To evaluate the effectiveness of our proposed VTI-ReID framework for cross-modality aerial data with large elevation angle differences, we have produced a visible and thermal-infrared elongated target dataset group, which includes two types of typical elongated targets: humans and vessels, which are named the BA-VIP dataset and AVC-ReID dataset, respectively. Table 1 tabulates the comparison between the proposed dataset group and existing related cross-modality Re-ID datasets; the range of elevation angle is evaluated by visually observing the images in the dataset, where the bolded dataset represents the dataset group we used. Next, the proposed dataset group is introduced in detail.

3.1. Beach Aerial Infrared Visible Person Dataset

In this paper, we constructed the BA-VIP dataset with aerial images for human VTI-ReID. To our knowledge, this is the first visible and thermal-infrared person Re-ID dataset captured by UAV. BA-VIP provides richer observation angles and higher difficulty in VTI-ReID. The BA-VIP dataset was captured and compiled in May 2023 at the First Sea Bathing Beach in Yantai City, Shandong Province, China, using the DJI M300RTK [56] UAV paired with the H20T sensor [57], which made by Shenzhen DJI Innovation Technology Co., Ltd. in China. The UAV flew at an altitude of 15–20 m above sea level, with wide-angle lenses used to capture visible light images and dual digital zoom infrared lenses used to capture thermal-infrared images, with a sensor elevation angle range of 60–120 degrees.

In detail, our BA-VIP dataset consists of 43,843 visible images and 26,795 thermal-infrared images of 205 unique identities. These images were extracted from 446 video segments captured by the UAV during 24 take-off and landing sessions, with frames sampled at 5-frame intervals. The same person may appear in different videos captured during various take-offs and landings. To ensure data quality, persons identified in the sensor were manually annotated and images were retained if their row pixels were greater than 50, column pixels were greater than 50, or total pixels were greater than 1200 because we have found that under current conditions, it can be guaranteed that there will be no problem of low infrared image quality for the person due to too far distance. Our dataset is entirely manually annotated by humans, avoiding label noise.

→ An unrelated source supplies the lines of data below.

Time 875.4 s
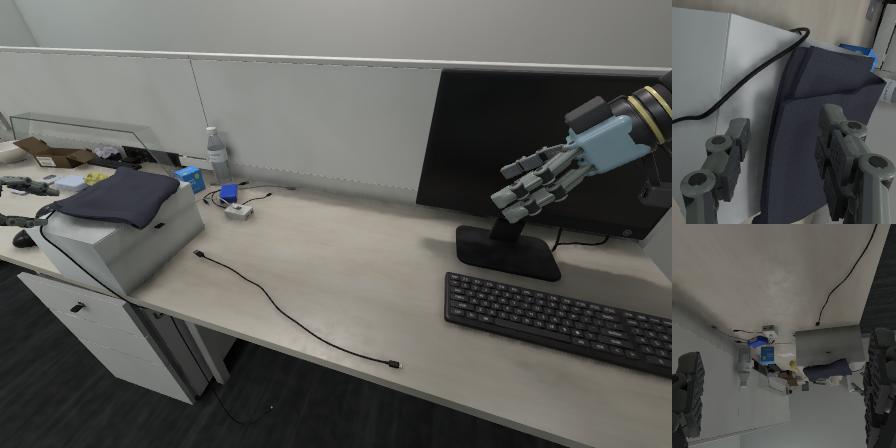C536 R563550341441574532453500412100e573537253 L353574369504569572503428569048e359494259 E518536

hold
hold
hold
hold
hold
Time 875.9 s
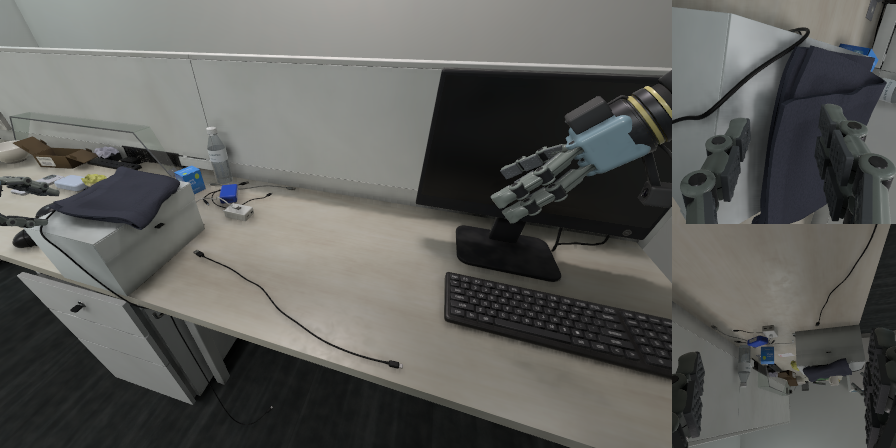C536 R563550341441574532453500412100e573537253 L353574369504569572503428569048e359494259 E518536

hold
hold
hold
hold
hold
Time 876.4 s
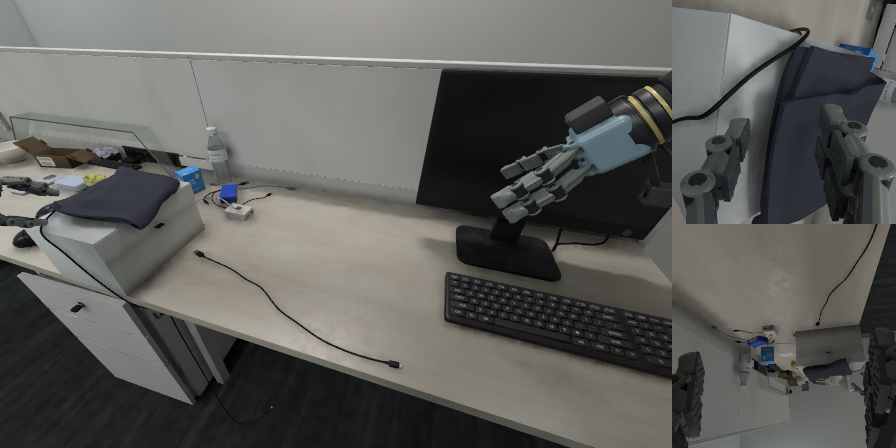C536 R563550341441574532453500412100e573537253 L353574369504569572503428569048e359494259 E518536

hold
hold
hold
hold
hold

The BA-VIP dataset was captured by UAV in a seaside amusement area, containing rich variations in person poses and observation perspectives. For thermal-infrared images, the pseudo-color represents the relative temperature of different targets in a single image; therefore, the person targets appear whitish or blackish in the infrared image depending on the contrast between the person’s temperature and the environmental temperature. Therefore, based on the ground temperature, the background can be classified into three types: moist beach, dry beach, and sidewalk. In the wet beach background, the person targets in the thermal-infrared image appear whitish, in the dry beach background, the person targets in the thermal-infrared image are similar in color to the background or appear blackish, and in the sidewalk background, the person targets in the thermal-infrared image appear blackish, as shown in Figure 2.

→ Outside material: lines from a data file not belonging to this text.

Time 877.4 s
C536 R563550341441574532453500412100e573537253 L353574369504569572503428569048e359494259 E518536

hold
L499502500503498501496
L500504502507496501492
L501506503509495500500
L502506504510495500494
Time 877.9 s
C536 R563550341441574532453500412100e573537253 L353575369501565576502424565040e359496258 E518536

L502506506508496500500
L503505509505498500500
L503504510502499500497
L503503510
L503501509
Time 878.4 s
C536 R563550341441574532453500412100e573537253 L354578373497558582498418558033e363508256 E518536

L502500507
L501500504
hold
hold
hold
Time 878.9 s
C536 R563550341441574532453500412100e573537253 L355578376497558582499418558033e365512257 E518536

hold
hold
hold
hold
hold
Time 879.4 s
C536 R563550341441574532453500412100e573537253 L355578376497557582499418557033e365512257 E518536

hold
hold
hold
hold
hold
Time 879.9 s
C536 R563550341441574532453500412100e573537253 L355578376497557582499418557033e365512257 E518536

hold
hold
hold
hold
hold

It is worth mentioning that infrared images are usually divided into long-wave infrared (LWIR), medium-wave infrared (MWIR), and short-wave infrared (SWIR) based on their wavelengths. LWIR and MWIR are commonly referred to as thermal-infrared, which generate thermal-infrared images by detecting the heat emitted by an object, displaying its surface temperature. Thermal-infrared images excel in capturing object heat in complete darkness or other lighting conditions, making them advantageous in nighttime, low light, or no light conditions, particularly for warm-blooded objects like humans. The DJI H20T utilizes an uncooled vanadium oxide (VOx) microbolometer to capture thermal-infrared images at a wavelength range of 8–14 μm [57]. Among existing VTI-ReID datasets, except for the RegDB dataset initially not designed for VTI-ReID tasks, our BA-VIP dataset is the only dedicated remote sensing thermal-infrared person dataset created specifically for VTI-ReID tasks.

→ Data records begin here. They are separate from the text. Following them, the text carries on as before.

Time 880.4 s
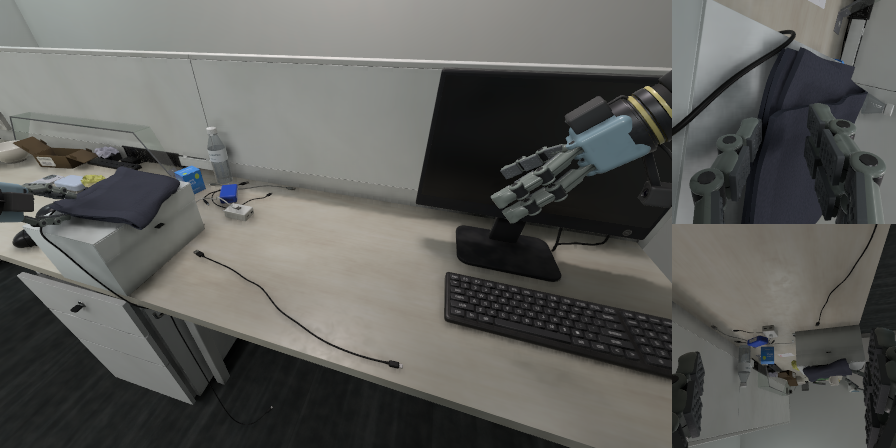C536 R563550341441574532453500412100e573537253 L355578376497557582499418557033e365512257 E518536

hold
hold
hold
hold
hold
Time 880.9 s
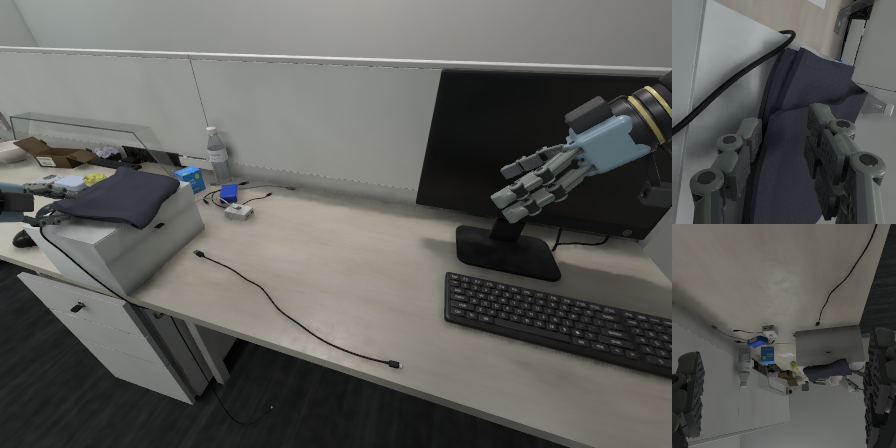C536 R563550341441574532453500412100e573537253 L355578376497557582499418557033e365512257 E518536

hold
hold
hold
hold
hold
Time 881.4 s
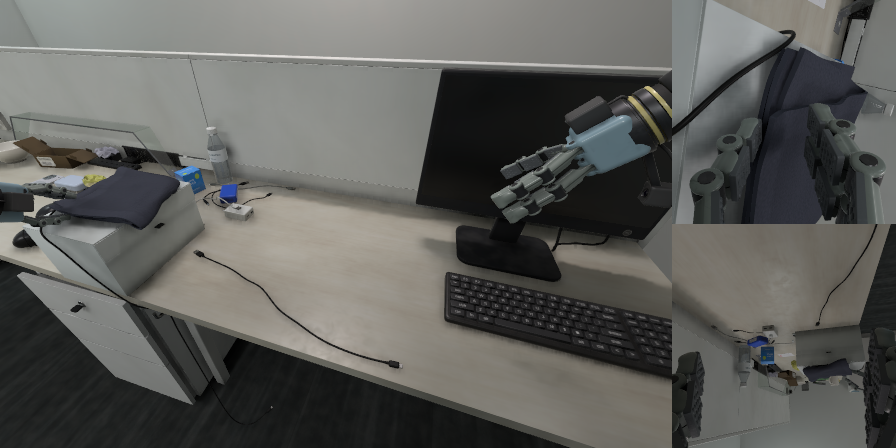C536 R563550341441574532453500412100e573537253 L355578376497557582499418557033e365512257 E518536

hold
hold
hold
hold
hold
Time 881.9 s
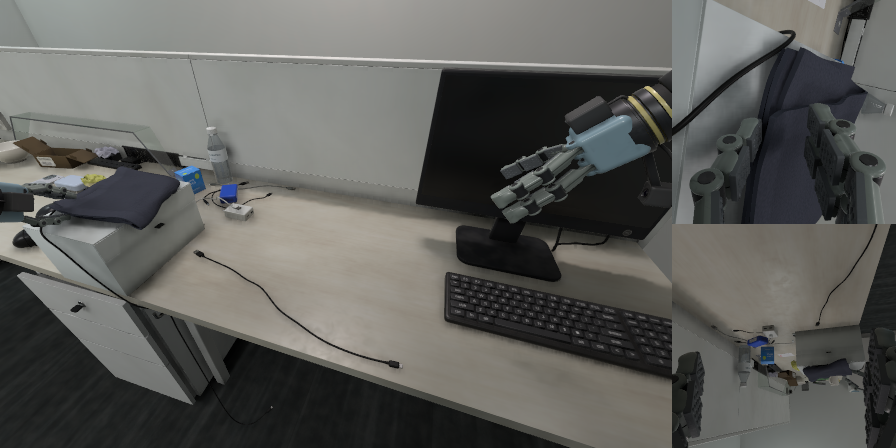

However, despite the BA-VIP dataset filling the gap in VTI-ReID data from UAV perspectives and demonstrating significant value in advancing research on UAV-based VTI-ReID, it still exhibits several limitations:

(1): (Lack of quantitative observation angle data: Due to the dependency of person imaging angles on UAV flight altitude, UAV-target distance, and other factors, the BA-VIP dataset currently fails to provide precise quantitative angular measurements. Consequently, it is challenging to analyze the specific impact of elevation angle variations on model performance, which restricts the design of optimization strategies tailored to angular discrepancies.
(2): Limited scene diversity: Constrained by its acquisition environment, the dataset only covers beach and sidewalk scenarios, lacking data from complex urban environments, nighttime conditions, or other geographic regions.
(3): Data scale and imbalance issues: With only 205 identities and an imbalanced distribution between visible (43,843 images) and thermal-infrared (26,795 images) modalities, certain identities may suffer from insufficient samples. This imbalance limits the depth of model training and may lead to inadequate feature learning for low-frequency identities.

In summary, future enhancements are essential to further elevate the dataset’s research value and applicability in real-world UAV-based VTI-ReID tasks, such as data augmentation, precise annotation, and multi-scenario expansion.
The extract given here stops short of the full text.